A new Figure 2 is added which lays out the workflow of the algorithm.
- Many equations in the text need much better explanations. For example, Equations (1) and (2) (in page 6) suddenly appear in the text and the meanings of symbols x, pi, Ni, A in the equations need to be clearly explained.
We sought to heed this comment by referring that text to Figure 3, as well as making explicit every symbol in every expression. This has resulted in adding a few equations in the deformable simplex section.
- Section 2.1 needs to be made more concise since the majority of the text should be dedicated to the approach the authors would like to propose in the paper.

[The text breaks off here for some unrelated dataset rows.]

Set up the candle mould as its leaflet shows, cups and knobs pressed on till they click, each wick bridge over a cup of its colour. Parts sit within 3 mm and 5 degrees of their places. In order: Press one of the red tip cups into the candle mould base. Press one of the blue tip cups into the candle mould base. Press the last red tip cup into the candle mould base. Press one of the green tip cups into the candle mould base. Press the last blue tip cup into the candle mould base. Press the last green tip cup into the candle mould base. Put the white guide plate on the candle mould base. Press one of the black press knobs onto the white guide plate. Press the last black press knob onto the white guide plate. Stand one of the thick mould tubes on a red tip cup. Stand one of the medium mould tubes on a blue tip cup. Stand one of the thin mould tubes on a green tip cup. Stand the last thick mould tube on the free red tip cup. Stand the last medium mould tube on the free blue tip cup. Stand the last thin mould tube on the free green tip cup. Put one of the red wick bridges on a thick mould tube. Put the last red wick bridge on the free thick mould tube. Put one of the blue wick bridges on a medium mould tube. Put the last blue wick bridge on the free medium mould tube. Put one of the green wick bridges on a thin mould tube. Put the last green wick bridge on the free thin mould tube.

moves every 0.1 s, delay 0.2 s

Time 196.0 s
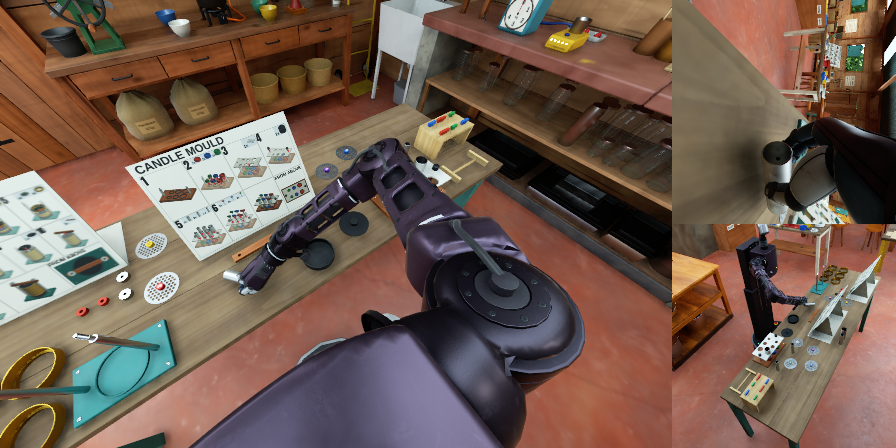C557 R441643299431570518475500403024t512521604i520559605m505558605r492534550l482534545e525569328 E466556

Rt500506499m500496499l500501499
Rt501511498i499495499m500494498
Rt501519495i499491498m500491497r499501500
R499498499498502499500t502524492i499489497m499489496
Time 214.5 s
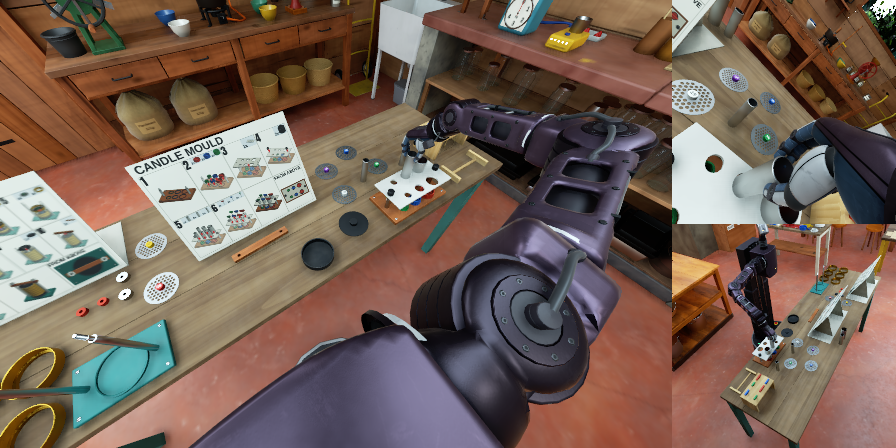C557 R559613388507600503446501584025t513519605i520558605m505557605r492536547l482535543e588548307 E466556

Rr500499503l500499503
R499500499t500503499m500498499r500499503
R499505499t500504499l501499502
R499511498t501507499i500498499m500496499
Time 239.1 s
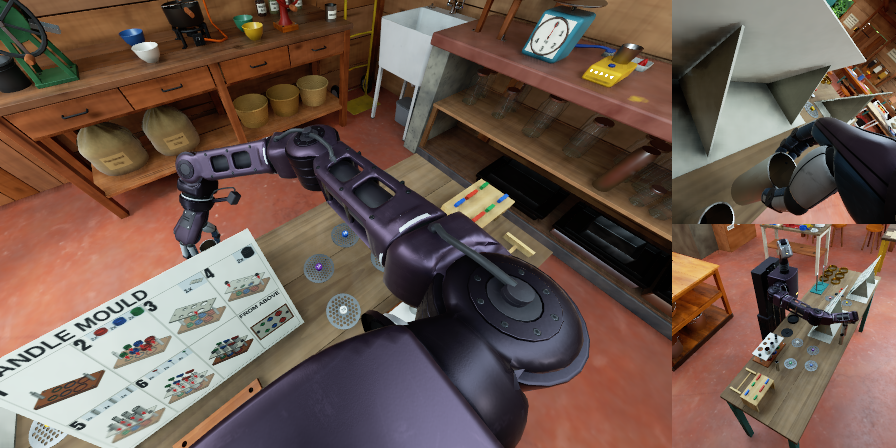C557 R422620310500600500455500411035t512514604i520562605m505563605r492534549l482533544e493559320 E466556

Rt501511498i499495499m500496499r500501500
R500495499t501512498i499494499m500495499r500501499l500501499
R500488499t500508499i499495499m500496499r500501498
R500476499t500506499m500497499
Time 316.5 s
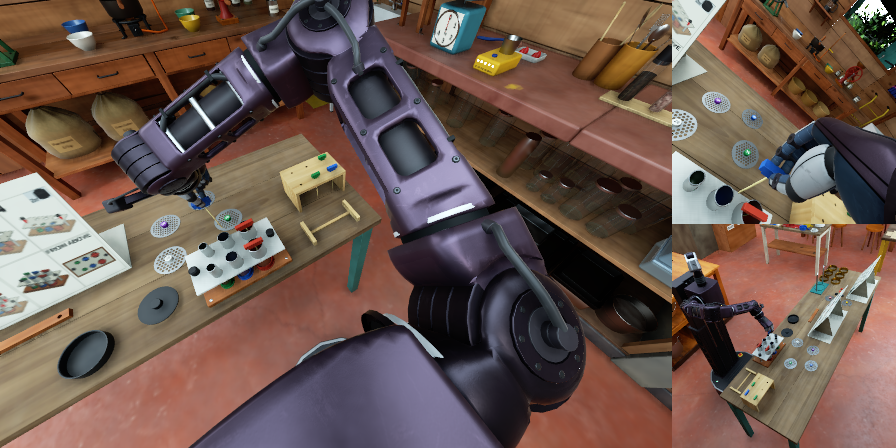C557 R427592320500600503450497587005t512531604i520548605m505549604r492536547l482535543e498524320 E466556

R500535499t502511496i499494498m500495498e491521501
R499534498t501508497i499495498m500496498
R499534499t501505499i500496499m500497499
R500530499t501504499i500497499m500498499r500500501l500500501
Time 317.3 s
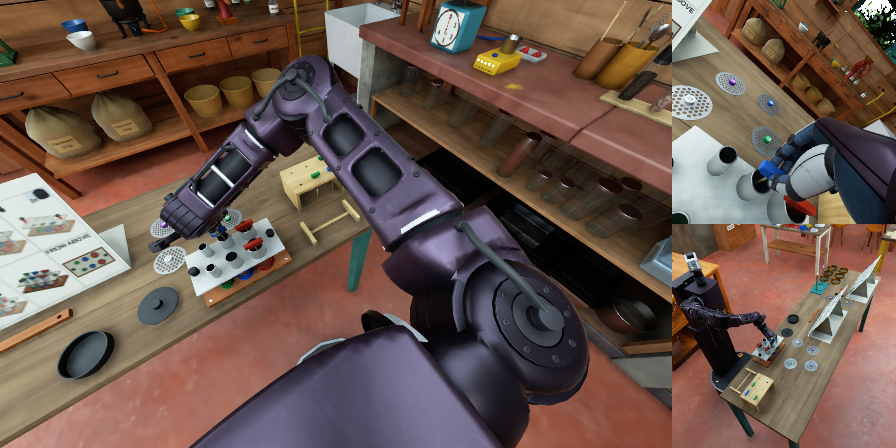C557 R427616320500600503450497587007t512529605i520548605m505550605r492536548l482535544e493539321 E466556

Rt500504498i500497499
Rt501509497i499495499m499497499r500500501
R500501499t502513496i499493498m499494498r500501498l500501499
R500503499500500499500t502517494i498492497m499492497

This section is now 2.2 and has experienced some cuts. We did not want to completely eliminate the section on ambiguous cases, however, since this is one of the refinements over our previous publications.

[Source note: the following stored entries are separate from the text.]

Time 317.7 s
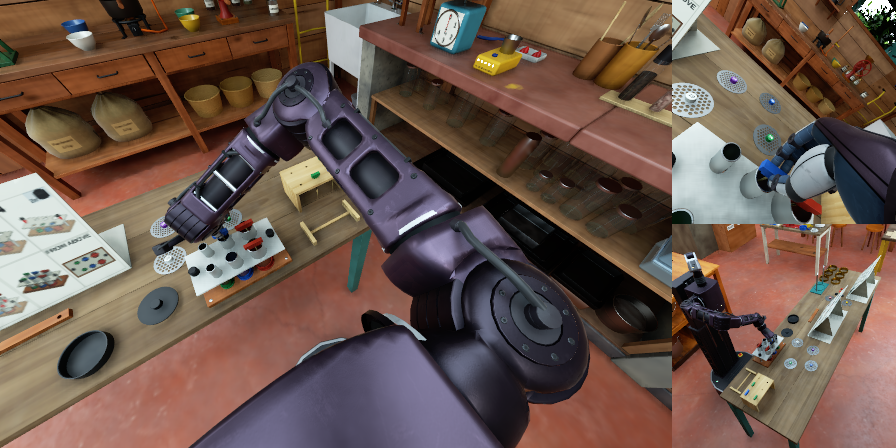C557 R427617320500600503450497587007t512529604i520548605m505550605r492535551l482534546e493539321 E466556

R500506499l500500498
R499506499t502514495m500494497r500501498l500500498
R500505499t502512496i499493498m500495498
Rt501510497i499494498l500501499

- In Equation (4) (in page 15), how can one determine the values of Fin and Fext? Are they related to the j’s in Equations (9) and(10)?
This shortcoming is addressed in equations 5 to 12, by defining an ideal point for each force and .
- In the abstract, the authors claim that a comparison between the proposed approach and the traditional DC was made. However, I could not find the comparison in the text. I believe the authors may need to create a table to clearly show the result of the comparison and clearly describe the performance indices they have used to evaluate the effectiveness of both methods in the text.
The abstract is refined in relation to previous claims, but the advantages of Dual Contouring over Marching Cubes are well described in the paper by Ju (citation 8). What our multi-material method offers over single-surface DC is made explicit in the paper.
Author Response File: Author Response.pdf
Round 2
Reviewer 2 Report
I have no other concerns and recommend the acceptance of the paper.